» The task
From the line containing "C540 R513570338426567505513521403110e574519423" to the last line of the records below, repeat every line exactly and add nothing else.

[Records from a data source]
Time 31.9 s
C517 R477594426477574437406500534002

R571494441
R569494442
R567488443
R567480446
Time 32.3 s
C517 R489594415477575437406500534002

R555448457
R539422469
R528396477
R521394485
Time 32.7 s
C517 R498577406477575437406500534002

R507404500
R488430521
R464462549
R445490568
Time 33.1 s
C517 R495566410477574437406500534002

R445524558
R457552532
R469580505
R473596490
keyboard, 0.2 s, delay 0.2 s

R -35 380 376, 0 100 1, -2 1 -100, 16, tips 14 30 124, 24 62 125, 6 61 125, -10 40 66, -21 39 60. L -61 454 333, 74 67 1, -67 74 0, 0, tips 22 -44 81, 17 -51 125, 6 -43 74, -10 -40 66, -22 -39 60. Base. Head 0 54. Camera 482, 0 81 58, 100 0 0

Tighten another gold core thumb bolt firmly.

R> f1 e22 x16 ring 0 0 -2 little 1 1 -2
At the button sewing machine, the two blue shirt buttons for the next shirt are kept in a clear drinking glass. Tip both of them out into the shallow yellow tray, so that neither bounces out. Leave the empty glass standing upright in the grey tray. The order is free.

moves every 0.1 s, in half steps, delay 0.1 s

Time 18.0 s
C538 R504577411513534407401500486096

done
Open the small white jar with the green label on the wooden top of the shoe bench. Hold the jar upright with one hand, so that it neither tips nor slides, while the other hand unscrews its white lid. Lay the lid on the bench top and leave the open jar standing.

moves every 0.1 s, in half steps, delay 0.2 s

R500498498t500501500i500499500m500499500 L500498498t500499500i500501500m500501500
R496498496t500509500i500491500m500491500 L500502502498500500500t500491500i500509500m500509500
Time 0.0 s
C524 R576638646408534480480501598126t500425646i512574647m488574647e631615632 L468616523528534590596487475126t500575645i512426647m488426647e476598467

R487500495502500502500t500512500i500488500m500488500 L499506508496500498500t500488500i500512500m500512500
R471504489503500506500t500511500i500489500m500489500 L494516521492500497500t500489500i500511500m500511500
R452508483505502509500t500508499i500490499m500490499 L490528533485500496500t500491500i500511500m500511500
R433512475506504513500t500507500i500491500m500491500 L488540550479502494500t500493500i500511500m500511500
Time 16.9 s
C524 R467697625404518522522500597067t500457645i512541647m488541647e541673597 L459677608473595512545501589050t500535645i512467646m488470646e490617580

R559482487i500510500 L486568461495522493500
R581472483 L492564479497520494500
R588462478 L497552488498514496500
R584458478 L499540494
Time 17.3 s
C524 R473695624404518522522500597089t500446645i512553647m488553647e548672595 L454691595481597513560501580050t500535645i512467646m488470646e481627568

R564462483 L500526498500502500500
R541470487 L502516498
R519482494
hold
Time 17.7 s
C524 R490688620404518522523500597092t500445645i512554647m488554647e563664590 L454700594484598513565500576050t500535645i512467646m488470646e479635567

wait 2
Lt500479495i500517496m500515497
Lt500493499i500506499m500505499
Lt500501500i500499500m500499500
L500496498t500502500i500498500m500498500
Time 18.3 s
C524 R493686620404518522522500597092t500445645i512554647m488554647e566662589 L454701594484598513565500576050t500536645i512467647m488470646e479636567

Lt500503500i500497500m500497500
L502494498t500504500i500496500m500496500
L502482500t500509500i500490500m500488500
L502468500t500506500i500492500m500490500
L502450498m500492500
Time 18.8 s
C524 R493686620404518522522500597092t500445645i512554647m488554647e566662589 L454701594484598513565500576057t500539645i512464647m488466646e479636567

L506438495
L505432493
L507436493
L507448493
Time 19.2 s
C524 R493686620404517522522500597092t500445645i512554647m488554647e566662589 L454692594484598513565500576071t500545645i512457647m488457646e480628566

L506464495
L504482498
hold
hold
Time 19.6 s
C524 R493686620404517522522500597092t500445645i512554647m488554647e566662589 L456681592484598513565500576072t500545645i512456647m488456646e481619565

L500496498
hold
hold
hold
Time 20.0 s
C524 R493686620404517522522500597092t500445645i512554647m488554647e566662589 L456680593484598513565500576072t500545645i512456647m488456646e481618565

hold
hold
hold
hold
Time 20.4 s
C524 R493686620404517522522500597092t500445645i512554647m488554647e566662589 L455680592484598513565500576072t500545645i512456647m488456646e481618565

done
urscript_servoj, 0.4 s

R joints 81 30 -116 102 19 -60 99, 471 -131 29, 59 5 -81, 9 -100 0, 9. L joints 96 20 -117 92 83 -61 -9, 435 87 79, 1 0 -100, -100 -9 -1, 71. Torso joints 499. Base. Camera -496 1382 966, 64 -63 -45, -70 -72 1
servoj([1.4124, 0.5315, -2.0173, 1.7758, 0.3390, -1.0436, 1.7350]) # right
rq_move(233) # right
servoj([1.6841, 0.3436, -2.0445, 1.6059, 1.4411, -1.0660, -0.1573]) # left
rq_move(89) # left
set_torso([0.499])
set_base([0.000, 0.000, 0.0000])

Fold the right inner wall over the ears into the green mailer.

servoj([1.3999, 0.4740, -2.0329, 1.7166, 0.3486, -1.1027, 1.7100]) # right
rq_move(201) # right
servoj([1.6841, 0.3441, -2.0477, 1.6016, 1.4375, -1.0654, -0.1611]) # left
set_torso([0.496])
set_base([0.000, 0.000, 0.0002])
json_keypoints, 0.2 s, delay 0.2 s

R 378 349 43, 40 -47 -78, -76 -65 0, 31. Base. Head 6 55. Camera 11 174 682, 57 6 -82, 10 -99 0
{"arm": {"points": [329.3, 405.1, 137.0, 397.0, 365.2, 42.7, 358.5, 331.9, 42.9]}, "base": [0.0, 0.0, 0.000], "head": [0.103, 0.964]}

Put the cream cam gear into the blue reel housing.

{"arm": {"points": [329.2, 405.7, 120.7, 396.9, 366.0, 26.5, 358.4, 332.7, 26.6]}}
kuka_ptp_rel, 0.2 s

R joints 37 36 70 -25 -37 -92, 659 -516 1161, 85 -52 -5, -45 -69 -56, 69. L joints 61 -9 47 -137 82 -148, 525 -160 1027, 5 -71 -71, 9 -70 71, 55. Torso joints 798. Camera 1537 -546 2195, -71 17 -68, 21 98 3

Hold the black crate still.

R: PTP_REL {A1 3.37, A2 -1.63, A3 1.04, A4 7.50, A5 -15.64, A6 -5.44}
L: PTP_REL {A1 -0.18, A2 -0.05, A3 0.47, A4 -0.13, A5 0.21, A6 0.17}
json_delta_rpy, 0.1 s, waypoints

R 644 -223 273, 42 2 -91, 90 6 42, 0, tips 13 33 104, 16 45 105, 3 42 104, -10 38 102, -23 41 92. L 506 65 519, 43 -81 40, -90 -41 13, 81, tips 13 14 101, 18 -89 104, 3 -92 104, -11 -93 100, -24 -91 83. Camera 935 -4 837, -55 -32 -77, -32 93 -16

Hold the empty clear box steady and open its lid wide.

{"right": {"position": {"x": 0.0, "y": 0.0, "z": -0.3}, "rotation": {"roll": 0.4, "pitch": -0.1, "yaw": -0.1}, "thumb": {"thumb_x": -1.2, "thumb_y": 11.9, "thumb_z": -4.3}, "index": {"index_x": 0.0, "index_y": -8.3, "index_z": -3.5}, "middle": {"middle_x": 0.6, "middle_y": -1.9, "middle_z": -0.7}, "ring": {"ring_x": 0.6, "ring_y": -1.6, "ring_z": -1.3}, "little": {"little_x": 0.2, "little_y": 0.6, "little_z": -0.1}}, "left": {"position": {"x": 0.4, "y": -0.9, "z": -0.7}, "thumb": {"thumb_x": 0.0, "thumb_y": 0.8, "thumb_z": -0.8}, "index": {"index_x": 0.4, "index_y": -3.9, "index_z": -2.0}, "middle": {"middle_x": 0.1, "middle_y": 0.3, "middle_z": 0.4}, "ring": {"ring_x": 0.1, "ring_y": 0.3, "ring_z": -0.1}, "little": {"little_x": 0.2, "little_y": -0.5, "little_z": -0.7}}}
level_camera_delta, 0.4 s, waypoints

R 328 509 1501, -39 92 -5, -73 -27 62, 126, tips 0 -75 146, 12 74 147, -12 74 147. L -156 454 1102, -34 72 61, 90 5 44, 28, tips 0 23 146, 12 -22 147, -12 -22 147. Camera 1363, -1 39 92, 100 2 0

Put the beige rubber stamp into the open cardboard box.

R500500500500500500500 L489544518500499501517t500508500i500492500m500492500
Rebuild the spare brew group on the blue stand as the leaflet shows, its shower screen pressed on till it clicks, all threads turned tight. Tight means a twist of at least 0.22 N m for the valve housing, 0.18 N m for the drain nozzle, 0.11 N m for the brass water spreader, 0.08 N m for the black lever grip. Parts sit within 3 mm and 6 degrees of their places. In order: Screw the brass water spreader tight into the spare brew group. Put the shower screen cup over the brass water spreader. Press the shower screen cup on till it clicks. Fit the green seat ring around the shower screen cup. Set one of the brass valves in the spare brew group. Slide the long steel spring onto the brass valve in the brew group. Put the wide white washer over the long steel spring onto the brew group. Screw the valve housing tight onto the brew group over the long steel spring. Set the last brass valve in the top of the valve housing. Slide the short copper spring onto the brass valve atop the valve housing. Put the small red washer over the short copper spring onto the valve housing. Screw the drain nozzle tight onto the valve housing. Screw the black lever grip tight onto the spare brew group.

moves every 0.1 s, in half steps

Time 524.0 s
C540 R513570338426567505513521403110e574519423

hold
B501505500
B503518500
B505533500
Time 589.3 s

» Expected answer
C540 R513570338426567505513521403110e574519423

hold
B501505500
B503518500
B505533500
Time 589.3 s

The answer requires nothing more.